Il y avait bien un règlement de la bibliothèque, imposé par
ces maudits qui se pensaient dépositaires du savoir – et il
était rigoureusement appliqué – qui interdisait de sortir
les livres hors du bâtiment, mais un grand nombre d’entre
eux avaient néanmoins été dérobés et vendus au marché
noir - le désespoir et la ruse restaient tapis au plus
profond des hommes. De toute façon, on pouvait se poser
la question si la bibliothèque en était encore une.
Le système de classement avait été complètement
chamboulé, et, avec tant de volumes déplacés, il était
virtuellement impossible de trouver un ouvrage qu’on
aurait précisément recherché. Si on considère qu’il y avait
sept étages de rayonnages, dire qu’un livre n’était pas à
sa place revenait à déclarer qu’il avait cessé d’exister.
Même s’il était physiquement présent dans ces locaux, le
fait était que personne ne le retrouverait jamais. J’ai fait
la chasse à un certain nombre de vieux articles de
journaux qui parlaient de mon Seigneur, mais la plupart
de mes incursions dans ces locaux n’avaient d’autre but
que de ramasser des livres au hasard, tant il état vain
d'effectuer des recherches précises.
Je n’aimais pas beaucoup me trouver là, car je ne savais
jamais sur qui je pouvais tomber et je devais respirer cette
humidité froide avec son odeur de pourriture moisie.
Toi qui descends de moi, tu portes mon sang, le sang de mon sang.
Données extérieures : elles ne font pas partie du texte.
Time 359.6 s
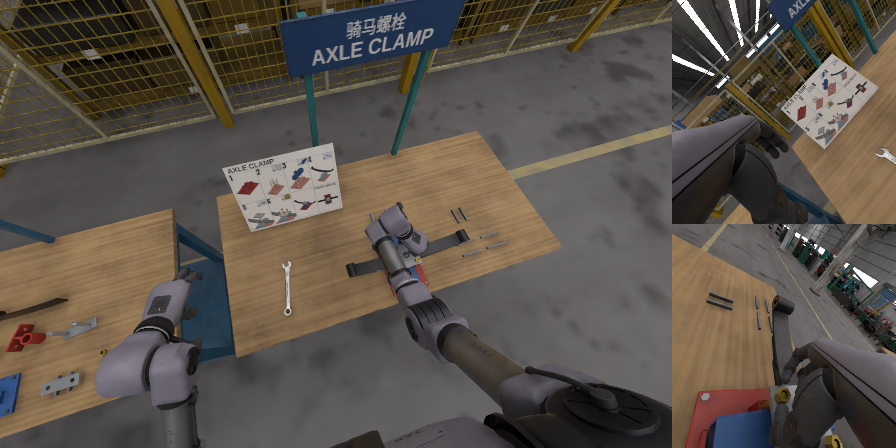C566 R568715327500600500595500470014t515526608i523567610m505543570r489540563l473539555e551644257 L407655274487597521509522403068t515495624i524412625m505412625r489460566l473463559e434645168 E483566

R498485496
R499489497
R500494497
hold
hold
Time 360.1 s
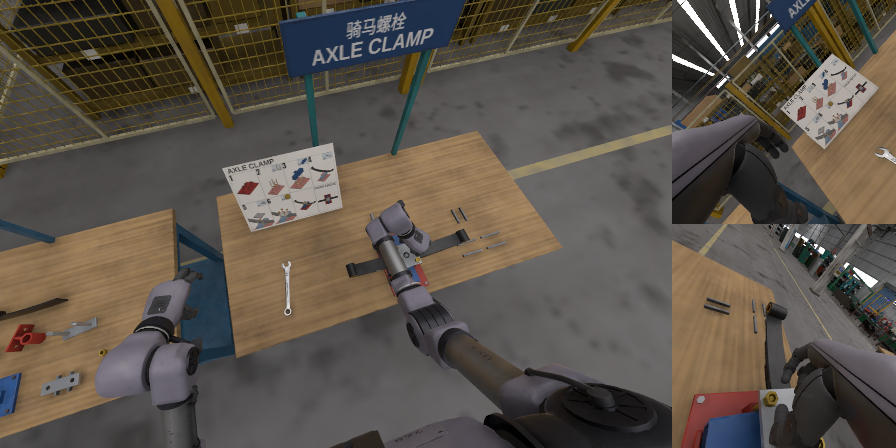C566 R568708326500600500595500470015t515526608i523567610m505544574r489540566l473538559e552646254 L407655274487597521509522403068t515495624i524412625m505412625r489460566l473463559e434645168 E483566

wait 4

Gardes le secret sur la puissance de ton héritage.
Surtout prends garde aux Maraudeurs, préviens-toi d’eux, ta vie en dépend !
Tout ce que tu vois a la capacité de te blesser, de te diminuer, comme si par le seul acte de voir une chose tu étais
dépouillé d'une partie de toi-même. On a souvent l'impression qu'il est dangereux de regarder, et on a tendance à
détourner les yeux, voire à les fermer. C'est ce que je veux dire par être blessé : tu ne peux pas voir, sans plus, car
chaque chose vue t'appartient aussi en quelque manière et fait partie de l'histoire qui se déroule à l'intérieur de toi. Il
serait agréable, je suppose, de s'endurcir au point de ne plus être affecté par rien. J'aimerai être seule, coupée de tous
les autres, ne plus les voir, à tel point que ma vie pourrait enfin être vouée à l'unique servitude de mon Seigneur.